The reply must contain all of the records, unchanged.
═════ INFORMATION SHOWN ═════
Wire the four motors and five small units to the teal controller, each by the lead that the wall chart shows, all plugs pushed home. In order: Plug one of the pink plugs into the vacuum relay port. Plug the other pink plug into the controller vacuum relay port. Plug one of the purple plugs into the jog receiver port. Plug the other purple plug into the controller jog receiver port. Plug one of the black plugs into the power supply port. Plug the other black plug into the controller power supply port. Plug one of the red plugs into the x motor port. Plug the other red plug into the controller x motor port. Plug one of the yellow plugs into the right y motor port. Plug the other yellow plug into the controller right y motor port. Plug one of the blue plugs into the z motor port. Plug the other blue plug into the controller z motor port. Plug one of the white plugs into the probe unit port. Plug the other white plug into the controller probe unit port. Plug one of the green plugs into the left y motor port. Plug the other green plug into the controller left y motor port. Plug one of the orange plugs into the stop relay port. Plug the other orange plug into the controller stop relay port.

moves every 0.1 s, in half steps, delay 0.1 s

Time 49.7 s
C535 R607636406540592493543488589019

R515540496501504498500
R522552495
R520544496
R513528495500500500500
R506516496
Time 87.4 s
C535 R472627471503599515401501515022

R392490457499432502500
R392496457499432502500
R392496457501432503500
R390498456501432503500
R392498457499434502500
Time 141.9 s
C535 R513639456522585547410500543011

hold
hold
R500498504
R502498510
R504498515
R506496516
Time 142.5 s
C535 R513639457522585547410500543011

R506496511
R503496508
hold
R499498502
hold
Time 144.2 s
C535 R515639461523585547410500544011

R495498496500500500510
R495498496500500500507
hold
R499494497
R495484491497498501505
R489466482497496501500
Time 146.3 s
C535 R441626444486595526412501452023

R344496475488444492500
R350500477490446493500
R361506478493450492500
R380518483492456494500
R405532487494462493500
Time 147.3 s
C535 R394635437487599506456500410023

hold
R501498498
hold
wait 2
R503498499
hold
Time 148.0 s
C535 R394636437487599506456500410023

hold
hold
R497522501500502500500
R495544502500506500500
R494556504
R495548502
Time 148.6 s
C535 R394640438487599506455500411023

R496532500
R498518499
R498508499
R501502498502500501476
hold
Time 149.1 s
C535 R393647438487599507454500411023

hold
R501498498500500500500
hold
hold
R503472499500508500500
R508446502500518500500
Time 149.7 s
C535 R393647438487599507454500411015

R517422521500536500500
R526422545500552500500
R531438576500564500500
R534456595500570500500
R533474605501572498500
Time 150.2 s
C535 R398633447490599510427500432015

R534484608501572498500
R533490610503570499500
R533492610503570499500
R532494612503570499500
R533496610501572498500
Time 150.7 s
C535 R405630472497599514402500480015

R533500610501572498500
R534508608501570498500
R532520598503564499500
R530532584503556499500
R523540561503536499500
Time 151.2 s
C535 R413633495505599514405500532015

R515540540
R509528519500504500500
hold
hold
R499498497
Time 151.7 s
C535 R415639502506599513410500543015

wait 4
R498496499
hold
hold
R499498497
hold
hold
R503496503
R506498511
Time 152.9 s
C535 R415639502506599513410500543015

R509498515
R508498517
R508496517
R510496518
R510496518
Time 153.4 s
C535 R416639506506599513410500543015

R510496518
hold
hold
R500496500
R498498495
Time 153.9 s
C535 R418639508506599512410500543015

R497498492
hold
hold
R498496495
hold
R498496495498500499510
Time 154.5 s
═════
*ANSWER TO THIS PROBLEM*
Wire the four motors and five small units to the teal controller, each by the lead that the wall chart shows, all plugs pushed home. In order: Plug one of the pink plugs into the vacuum relay port. Plug the other pink plug into the controller vacuum relay port. Plug one of the purple plugs into the jog receiver port. Plug the other purple plug into the controller jog receiver port. Plug one of the black plugs into the power supply port. Plug the other black plug into the controller power supply port. Plug one of the red plugs into the x motor port. Plug the other red plug into the controller x motor port. Plug one of the yellow plugs into the right y motor port. Plug the other yellow plug into the controller right y motor port. Plug one of the blue plugs into the z motor port. Plug the other blue plug into the controller z motor port. Plug one of the white plugs into the probe unit port. Plug the other white plug into the controller probe unit port. Plug one of the green plugs into the left y motor port. Plug the other green plug into the controller left y motor port. Plug one of the orange plugs into the stop relay port. Plug the other orange plug into the controller stop relay port.

moves every 0.1 s, in half steps, delay 0.1 s

Time 49.7 s
C535 R607636406540592493543488589019

R515540496501504498500
R522552495
R520544496
R513528495500500500500
R506516496
Time 87.4 s
C535 R472627471503599515401501515022

R392490457499432502500
R392496457499432502500
R392496457501432503500
R390498456501432503500
R392498457499434502500
Time 141.9 s
C535 R513639456522585547410500543011

hold
hold
R500498504
R502498510
R504498515
R506496516
Time 142.5 s
C535 R513639457522585547410500543011

R506496511
R503496508
hold
R499498502
hold
Time 144.2 s
C535 R515639461523585547410500544011

R495498496500500500510
R495498496500500500507
hold
R499494497
R495484491497498501505
R489466482497496501500
Time 146.3 s
C535 R441626444486595526412501452023

R344496475488444492500
R350500477490446493500
R361506478493450492500
R380518483492456494500
R405532487494462493500
Time 147.3 s
C535 R394635437487599506456500410023

hold
R501498498
hold
wait 2
R503498499
hold
Time 148.0 s
C535 R394636437487599506456500410023

hold
hold
R497522501500502500500
R495544502500506500500
R494556504
R495548502
Time 148.6 s
C535 R394640438487599506455500411023

R496532500
R498518499
R498508499
R501502498502500501476
hold
Time 149.1 s
C535 R393647438487599507454500411023

hold
R501498498500500500500
hold
hold
R503472499500508500500
R508446502500518500500
Time 149.7 s
C535 R393647438487599507454500411015

R517422521500536500500
R526422545500552500500
R531438576500564500500
R534456595500570500500
R533474605501572498500
Time 150.2 s
C535 R398633447490599510427500432015

R534484608501572498500
R533490610503570499500
R533492610503570499500
R532494612503570499500
R533496610501572498500
Time 150.7 s
C535 R405630472497599514402500480015

R533500610501572498500
R534508608501570498500
R532520598503564499500
R530532584503556499500
R523540561503536499500
Time 151.2 s
C535 R413633495505599514405500532015

R515540540
R509528519500504500500
hold
hold
R499498497
Time 151.7 s
C535 R415639502506599513410500543015

wait 4
R498496499
hold
hold
R499498497
hold
hold
R503496503
R506498511
Time 152.9 s
C535 R415639502506599513410500543015

R509498515
R508498517
R508496517
R510496518
R510496518
Time 153.4 s
C535 R416639506506599513410500543015

R510496518
hold
hold
R500496500
R498498495
Time 153.9 s
C535 R418639508506599512410500543015

R497498492
hold
hold
R498496495
hold
R498496495498500499510
Time 154.5 s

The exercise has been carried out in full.